To simplify the understanding of the adaptive property, visualization can be made on a dataset whose property space is two dimensional. As a result of all the vectors entering the kernel according to the vector in the center, in other words, in the central static state, distributed vectors on a three-dimensional bell-shaped surface are obtained. These vectors in Hilbert space can now be easily classified with SVM. The bell curve of the AG corresponding to input vectors in different value ranges and the bell curves of the Gaussian kernel are compared in Fig. 3.
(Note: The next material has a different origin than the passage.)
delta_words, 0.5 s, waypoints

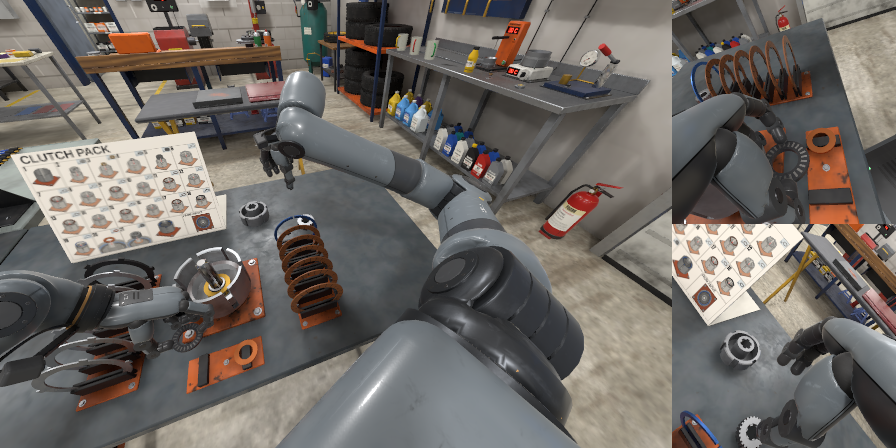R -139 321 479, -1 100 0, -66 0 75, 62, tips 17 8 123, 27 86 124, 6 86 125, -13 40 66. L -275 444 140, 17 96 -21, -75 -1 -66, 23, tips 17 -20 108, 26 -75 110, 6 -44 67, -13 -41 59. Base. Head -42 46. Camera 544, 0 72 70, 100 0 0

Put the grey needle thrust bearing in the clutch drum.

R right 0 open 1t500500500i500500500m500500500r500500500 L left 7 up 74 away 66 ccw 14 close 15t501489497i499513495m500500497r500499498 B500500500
The AG kernel function adapts to different data intervals and creates an optimal Gaussian bell curve. With this adaptive feature of the AG, the problem of finding optimum value of the parameter \(\rho \) which is an arbitrary real constant value in the Gauss kernel function is eliminated. The time complexity of a conventional Gaussian kernel is \(O(d{N}_{\mathrm{SV}})\), where \({N}_{\mathrm{SV}}\) is the number of support vectors and d is the number of features [25]. In the time complexity of the proposed method, the standard deviation of the norm of the input vectors is calculated in addition to the Gaussian kernel. In the time complexity, the d-dimensional standard deviation calculation cost is added for each support vector, and thus, the time complexity of the proposed method is found as \(O((d+d){N}_{\mathrm{SV}})\).
5 Experimental Results
In order to test the accuracy of the proposed method in experimental studies, a total of 25 datasets, 17 of which are KEEL-dataset repository and 8 of them UCI machine learning repository, were used as shown in Table 1. The MATLAB platform was used to implement the AG into SVM. The real constant of Gauss kernel functions \(\gamma \) values is taken as default value 1. In addition, the degree of polynomial kernel function is taken as the default value of 2.
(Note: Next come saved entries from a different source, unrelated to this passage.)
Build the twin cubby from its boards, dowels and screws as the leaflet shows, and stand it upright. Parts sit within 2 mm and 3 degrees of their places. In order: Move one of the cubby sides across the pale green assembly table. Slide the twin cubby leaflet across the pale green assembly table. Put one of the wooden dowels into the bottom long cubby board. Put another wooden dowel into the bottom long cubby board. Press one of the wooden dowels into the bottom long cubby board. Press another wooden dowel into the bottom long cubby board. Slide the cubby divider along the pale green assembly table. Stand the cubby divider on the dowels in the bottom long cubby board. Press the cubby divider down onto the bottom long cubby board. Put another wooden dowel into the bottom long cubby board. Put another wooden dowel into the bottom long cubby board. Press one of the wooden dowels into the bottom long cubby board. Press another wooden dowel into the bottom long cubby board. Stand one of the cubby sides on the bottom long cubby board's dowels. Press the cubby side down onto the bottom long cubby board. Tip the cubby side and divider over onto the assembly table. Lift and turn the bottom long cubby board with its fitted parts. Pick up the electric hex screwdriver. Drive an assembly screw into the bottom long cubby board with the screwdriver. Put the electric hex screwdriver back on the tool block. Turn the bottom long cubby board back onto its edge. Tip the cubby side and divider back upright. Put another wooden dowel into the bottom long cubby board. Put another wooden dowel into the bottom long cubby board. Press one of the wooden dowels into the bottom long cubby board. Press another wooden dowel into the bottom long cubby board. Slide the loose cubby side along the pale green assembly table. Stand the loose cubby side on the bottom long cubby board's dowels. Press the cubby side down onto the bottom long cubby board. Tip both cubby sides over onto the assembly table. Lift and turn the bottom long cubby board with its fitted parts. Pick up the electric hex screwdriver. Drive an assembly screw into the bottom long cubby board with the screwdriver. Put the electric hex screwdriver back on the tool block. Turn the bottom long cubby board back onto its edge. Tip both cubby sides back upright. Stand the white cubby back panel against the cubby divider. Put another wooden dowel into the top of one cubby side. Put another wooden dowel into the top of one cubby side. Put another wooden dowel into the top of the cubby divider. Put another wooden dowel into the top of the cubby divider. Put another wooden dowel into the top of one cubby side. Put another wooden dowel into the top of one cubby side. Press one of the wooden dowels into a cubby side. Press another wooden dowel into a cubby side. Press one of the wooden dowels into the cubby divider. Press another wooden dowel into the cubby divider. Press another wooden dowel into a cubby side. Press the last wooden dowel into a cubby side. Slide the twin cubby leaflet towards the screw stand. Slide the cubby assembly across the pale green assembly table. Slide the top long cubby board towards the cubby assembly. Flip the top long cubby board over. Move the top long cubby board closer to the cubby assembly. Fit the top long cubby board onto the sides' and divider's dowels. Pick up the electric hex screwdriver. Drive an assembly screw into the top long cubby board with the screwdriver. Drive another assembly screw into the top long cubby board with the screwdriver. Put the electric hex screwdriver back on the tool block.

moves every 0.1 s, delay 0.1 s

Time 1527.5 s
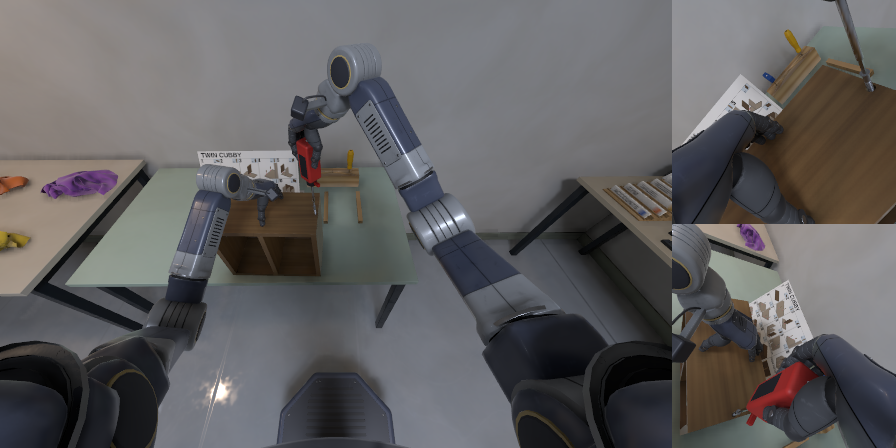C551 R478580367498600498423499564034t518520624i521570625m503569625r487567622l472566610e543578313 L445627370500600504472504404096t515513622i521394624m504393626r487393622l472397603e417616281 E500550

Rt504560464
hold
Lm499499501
Figure 4 shows the \(k\)-fold cross-validation technique for the datasets given to the classifier model. Here, the \(k\)-value is determined as 10. We use a common procedure of tenfold cross-validation to run the experiments. Cross-validation is the process of creating grouped datasets by selecting different amounts of samples from the same dataset.
The cross-validation technique is used to measure the predictive ability of a machine learning model on previously unseen data with less bias. Each dataset used in our experiments is divided into ten subgroups with an approximately equivalent number of samples. Thus, ten runs are performed for each dataset during the training and testing process of machine learning models. Then, by calculating their mean accuracy values, the overall success rate of machine learning models was obtained.
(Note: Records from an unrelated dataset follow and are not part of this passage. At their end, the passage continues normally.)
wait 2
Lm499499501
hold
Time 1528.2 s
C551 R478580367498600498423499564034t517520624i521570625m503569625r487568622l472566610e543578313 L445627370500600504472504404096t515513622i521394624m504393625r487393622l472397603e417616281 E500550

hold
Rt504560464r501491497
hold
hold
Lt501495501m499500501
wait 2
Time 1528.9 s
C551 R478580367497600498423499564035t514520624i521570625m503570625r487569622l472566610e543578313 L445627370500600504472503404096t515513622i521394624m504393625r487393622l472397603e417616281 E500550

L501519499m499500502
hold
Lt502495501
Accuracy (ACC), F-measure (FM) and Matthews correlation coefficient (MCC) metrics were used to measure classification success of the proposed method. ACC is a commonly used metric to measure the classification success of a model. The ACC value is equal to the ratio of correct predictions of a classifier to the total number of samples in a dataset. However, only model accuracy is not sufficient in imbalanced datasets.
F1-score is obtained by calculating the harmonic mean of the precision and recall values. It is more appropriate to use this scale instead of the ACC to avoid choosing a wrong classifier model in imbalanced datasets.
Matthews correlation coefficient (MCC) is a correlation coefficient between observed and predicted binary classifications. Like most correlation coefficients, the MCC ranges from −1 to 1. A higher correlation between observed and predicted values is better estimation. Coefficient −1 represents the total disagreement between prediction and observation, coefficient 0 is not better than a random prediction, and + 1 represents a perfect estimate.
Table 2 shows the proposed method and the results of the classification processes applied on 25 datasets of other SVM kernels. As seen from the table, it is obvious that the proposed kernel ACC and FM are better than other methods. The proposed kernel and polynomial kernel have very close scores in terms of MCC.
Figure 5 shows the general classification accuracies of SVM kernel according to dataset repositories. It is seen that the proposed method has higher classification accuracy on both KEEL and UCI dataset repositories compared to other kernels.
In Table 3, Wilcoxon signed-rank test is given to test whether there is a difference between the two measurement results obtained from the datasets in experimental studies. In the hypothesis test, significance level was determined as 0.05. According to the test results obtained from the hypothesis test, it is seen that the proposed method is significantly different from other SVM kernels.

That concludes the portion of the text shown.